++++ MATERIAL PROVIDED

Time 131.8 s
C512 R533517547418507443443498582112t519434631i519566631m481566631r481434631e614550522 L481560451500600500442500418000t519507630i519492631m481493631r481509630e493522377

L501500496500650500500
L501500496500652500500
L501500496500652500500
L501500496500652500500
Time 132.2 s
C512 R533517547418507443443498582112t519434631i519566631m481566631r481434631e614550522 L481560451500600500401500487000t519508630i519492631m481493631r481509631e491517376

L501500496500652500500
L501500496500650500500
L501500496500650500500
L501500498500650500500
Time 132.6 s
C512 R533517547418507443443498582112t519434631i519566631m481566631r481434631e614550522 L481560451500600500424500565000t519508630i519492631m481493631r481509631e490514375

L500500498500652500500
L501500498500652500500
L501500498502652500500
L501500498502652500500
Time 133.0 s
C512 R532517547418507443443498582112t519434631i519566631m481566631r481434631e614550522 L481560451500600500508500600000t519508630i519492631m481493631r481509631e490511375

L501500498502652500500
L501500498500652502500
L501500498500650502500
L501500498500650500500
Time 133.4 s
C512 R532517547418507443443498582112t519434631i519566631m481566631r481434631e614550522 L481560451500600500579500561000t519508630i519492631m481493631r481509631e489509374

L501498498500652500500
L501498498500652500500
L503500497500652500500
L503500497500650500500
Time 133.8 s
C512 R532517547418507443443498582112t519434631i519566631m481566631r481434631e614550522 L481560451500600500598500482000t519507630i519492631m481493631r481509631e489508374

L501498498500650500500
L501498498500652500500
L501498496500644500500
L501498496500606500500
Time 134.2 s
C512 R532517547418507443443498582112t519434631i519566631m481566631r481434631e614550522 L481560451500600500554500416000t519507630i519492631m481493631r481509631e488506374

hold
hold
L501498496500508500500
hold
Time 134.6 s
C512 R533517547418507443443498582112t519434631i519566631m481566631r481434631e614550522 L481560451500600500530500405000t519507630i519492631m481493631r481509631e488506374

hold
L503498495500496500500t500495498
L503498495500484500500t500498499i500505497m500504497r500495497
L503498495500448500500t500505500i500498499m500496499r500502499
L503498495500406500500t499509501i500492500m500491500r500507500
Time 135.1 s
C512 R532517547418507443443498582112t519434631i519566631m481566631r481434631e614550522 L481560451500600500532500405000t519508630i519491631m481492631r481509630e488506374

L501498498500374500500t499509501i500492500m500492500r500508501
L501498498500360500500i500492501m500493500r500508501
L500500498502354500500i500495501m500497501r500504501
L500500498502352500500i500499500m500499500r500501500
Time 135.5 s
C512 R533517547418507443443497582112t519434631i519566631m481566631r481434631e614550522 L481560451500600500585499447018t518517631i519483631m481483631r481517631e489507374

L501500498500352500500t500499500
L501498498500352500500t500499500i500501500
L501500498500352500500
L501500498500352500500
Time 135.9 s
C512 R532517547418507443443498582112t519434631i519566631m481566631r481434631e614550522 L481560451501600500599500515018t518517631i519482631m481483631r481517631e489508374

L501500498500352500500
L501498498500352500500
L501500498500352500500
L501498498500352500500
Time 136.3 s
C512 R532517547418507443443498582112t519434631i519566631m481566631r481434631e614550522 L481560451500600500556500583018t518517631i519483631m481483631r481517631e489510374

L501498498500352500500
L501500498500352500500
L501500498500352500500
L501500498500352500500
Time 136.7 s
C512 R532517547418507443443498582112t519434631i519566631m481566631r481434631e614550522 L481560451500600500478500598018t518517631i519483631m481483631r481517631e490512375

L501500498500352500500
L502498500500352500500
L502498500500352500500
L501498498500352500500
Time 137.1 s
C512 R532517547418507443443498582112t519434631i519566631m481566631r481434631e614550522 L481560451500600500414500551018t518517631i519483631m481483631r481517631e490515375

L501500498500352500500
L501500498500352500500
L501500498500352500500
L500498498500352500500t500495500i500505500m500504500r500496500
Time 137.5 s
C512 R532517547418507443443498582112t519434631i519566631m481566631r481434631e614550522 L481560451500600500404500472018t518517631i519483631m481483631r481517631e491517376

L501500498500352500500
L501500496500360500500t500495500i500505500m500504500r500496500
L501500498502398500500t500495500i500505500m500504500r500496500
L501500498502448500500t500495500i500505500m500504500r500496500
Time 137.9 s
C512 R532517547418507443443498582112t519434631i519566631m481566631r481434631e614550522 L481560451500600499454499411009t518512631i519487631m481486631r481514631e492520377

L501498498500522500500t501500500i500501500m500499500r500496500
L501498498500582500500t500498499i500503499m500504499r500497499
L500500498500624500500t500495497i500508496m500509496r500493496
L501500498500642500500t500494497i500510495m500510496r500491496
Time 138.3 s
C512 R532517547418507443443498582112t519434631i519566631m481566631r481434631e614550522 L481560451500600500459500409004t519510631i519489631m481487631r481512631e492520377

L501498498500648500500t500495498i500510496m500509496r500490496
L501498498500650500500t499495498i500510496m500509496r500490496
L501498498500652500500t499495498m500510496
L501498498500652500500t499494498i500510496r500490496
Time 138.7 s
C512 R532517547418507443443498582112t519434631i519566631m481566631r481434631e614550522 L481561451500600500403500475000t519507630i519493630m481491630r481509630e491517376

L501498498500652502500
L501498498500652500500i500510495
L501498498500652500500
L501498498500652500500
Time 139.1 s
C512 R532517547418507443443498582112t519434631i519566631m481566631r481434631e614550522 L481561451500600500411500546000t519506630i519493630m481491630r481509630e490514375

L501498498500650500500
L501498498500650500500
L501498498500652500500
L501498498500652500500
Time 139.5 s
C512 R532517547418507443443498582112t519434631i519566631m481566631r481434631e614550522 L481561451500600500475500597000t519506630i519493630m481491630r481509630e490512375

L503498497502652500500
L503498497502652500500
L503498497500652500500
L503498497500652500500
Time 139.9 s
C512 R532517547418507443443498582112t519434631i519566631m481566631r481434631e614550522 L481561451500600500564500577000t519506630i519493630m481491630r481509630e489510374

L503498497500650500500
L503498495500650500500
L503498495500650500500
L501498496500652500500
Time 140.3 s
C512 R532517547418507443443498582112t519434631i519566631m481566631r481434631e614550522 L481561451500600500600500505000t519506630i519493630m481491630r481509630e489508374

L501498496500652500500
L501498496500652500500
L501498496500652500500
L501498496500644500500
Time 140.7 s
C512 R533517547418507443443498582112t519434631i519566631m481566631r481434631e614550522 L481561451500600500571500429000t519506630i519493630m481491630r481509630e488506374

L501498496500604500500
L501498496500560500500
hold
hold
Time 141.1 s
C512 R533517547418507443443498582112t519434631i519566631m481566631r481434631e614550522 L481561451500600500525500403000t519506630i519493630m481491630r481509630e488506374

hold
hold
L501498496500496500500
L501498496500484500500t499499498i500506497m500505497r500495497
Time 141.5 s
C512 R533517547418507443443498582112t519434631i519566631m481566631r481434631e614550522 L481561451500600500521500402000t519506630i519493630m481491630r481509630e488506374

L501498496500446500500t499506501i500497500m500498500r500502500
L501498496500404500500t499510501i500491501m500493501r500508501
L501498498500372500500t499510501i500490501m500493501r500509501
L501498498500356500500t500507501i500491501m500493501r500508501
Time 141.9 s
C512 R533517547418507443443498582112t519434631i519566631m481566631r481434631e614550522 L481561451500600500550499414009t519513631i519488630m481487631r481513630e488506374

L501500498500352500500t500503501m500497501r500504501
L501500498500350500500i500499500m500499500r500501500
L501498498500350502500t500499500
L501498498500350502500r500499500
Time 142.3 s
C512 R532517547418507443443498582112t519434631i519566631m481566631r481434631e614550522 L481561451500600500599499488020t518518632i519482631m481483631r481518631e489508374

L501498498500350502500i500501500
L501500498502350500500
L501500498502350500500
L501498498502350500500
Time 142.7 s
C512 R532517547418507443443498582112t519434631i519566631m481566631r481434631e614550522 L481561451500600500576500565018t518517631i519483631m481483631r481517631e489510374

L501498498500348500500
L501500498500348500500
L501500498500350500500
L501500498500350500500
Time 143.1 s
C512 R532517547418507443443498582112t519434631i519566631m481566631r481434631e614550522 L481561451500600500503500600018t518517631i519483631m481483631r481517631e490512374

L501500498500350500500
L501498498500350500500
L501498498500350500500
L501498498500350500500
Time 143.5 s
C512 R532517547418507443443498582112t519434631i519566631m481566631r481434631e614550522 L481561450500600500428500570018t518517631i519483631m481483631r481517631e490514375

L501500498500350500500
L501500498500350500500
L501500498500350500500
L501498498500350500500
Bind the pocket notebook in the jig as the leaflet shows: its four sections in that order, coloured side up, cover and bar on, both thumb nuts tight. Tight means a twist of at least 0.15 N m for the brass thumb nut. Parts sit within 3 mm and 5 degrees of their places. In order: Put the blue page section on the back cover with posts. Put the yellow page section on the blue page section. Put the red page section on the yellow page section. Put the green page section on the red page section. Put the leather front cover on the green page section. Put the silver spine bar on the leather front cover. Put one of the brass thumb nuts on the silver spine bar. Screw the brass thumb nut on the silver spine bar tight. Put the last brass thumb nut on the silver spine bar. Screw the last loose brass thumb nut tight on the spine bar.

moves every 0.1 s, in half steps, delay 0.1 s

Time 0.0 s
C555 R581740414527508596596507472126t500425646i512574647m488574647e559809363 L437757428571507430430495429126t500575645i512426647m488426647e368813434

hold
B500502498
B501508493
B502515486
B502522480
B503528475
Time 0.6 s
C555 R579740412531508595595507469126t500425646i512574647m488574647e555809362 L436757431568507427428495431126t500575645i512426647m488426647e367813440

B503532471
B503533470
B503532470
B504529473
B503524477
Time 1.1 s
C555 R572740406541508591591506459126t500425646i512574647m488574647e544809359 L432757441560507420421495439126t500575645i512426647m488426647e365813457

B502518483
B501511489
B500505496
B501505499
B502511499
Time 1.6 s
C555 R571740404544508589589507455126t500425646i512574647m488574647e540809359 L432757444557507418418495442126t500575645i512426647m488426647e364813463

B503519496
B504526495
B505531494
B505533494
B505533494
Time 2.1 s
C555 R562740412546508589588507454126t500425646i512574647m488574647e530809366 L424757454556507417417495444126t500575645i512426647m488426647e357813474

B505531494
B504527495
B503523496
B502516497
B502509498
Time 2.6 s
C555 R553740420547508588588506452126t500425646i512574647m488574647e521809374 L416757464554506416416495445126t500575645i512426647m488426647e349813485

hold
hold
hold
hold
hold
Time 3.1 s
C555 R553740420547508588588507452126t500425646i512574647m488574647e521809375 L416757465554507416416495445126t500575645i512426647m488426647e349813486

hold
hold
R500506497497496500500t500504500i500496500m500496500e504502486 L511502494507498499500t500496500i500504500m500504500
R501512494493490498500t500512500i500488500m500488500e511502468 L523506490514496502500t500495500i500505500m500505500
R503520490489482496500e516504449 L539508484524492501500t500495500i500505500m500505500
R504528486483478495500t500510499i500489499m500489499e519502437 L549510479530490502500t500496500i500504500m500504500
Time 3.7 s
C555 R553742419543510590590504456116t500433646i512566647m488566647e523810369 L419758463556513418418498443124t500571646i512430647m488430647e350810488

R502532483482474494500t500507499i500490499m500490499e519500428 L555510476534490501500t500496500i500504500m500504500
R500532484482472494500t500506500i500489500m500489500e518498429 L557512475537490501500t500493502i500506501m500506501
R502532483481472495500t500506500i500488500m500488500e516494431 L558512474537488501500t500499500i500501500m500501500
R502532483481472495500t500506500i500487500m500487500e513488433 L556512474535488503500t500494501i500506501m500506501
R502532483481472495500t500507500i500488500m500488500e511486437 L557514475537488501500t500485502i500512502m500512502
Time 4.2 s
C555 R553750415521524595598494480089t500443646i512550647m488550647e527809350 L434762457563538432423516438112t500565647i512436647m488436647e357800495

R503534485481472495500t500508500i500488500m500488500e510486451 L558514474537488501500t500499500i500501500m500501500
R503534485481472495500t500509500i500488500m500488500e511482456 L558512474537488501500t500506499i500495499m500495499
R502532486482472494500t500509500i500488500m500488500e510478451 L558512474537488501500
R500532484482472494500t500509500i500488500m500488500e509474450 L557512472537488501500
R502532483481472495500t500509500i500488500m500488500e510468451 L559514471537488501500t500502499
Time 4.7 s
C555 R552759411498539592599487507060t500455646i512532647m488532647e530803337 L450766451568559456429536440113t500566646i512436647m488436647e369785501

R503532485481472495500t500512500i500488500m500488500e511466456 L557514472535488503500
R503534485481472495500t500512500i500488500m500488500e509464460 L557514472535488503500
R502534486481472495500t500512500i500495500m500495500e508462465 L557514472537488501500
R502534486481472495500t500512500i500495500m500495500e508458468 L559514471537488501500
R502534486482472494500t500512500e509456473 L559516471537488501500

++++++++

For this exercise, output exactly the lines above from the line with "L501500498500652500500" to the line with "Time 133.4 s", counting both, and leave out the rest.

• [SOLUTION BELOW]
L501500498500652500500
L501500498502652500500
L501500498502652500500
Time 133.0 s
C512 R532517547418507443443498582112t519434631i519566631m481566631r481434631e614550522 L481560451500600500508500600000t519508630i519492631m481493631r481509631e490511375

L501500498502652500500
L501500498500652502500
L501500498500650502500
L501500498500650500500
Time 133.4 s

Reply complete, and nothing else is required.